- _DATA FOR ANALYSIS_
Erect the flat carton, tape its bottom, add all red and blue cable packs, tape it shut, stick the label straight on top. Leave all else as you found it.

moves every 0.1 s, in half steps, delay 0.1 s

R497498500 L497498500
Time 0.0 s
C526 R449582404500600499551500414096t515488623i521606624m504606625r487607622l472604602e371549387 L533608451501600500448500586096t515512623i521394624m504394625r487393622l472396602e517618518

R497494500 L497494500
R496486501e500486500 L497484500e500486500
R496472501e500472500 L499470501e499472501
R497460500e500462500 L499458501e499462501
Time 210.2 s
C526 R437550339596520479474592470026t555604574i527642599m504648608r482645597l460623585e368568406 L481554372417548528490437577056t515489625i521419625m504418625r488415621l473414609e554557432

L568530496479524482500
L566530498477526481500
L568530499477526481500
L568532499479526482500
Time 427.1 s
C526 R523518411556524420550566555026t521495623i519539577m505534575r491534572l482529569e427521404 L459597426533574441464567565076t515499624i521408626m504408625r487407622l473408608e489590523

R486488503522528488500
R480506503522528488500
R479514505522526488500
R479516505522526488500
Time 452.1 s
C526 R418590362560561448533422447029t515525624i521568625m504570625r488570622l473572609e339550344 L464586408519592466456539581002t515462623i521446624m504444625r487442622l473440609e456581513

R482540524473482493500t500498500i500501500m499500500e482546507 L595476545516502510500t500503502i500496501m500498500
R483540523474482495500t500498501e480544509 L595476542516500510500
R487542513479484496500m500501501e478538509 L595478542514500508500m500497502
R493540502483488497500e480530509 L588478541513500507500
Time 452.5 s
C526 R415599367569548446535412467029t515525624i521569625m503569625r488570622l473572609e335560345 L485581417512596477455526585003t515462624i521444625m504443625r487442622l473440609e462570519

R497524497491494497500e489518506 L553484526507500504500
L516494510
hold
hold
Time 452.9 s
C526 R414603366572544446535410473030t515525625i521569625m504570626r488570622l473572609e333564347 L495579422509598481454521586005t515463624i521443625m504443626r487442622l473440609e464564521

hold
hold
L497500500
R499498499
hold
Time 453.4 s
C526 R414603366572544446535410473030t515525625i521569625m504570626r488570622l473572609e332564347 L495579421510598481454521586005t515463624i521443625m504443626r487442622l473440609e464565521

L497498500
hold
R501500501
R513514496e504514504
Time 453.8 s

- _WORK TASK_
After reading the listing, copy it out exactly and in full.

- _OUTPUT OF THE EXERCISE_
Erect the flat carton, tape its bottom, add all red and blue cable packs, tape it shut, stick the label straight on top. Leave all else as you found it.

moves every 0.1 s, in half steps, delay 0.1 s

R497498500 L497498500
Time 0.0 s
C526 R449582404500600499551500414096t515488623i521606624m504606625r487607622l472604602e371549387 L533608451501600500448500586096t515512623i521394624m504394625r487393622l472396602e517618518

R497494500 L497494500
R496486501e500486500 L497484500e500486500
R496472501e500472500 L499470501e499472501
R497460500e500462500 L499458501e499462501
Time 210.2 s
C526 R437550339596520479474592470026t555604574i527642599m504648608r482645597l460623585e368568406 L481554372417548528490437577056t515489625i521419625m504418625r488415621l473414609e554557432

L568530496479524482500
L566530498477526481500
L568530499477526481500
L568532499479526482500
Time 427.1 s
C526 R523518411556524420550566555026t521495623i519539577m505534575r491534572l482529569e427521404 L459597426533574441464567565076t515499624i521408626m504408625r487407622l473408608e489590523

R486488503522528488500
R480506503522528488500
R479514505522526488500
R479516505522526488500
Time 452.1 s
C526 R418590362560561448533422447029t515525624i521568625m504570625r488570622l473572609e339550344 L464586408519592466456539581002t515462623i521446624m504444625r487442622l473440609e456581513

R482540524473482493500t500498500i500501500m499500500e482546507 L595476545516502510500t500503502i500496501m500498500
R483540523474482495500t500498501e480544509 L595476542516500510500
R487542513479484496500m500501501e478538509 L595478542514500508500m500497502
R493540502483488497500e480530509 L588478541513500507500
Time 452.5 s
C526 R415599367569548446535412467029t515525624i521569625m503569625r488570622l473572609e335560345 L485581417512596477455526585003t515462624i521444625m504443625r487442622l473440609e462570519

R497524497491494497500e489518506 L553484526507500504500
L516494510
hold
hold
Time 452.9 s
C526 R414603366572544446535410473030t515525625i521569625m504570626r488570622l473572609e333564347 L495579422509598481454521586005t515463624i521443625m504443626r487442622l473440609e464564521

hold
hold
L497500500
R499498499
hold
Time 453.4 s
C526 R414603366572544446535410473030t515525625i521569625m504570626r488570622l473572609e332564347 L495579421510598481454521586005t515463624i521443625m504443626r487442622l473440609e464565521

L497498500
hold
R501500501
R513514496e504514504
Time 453.8 s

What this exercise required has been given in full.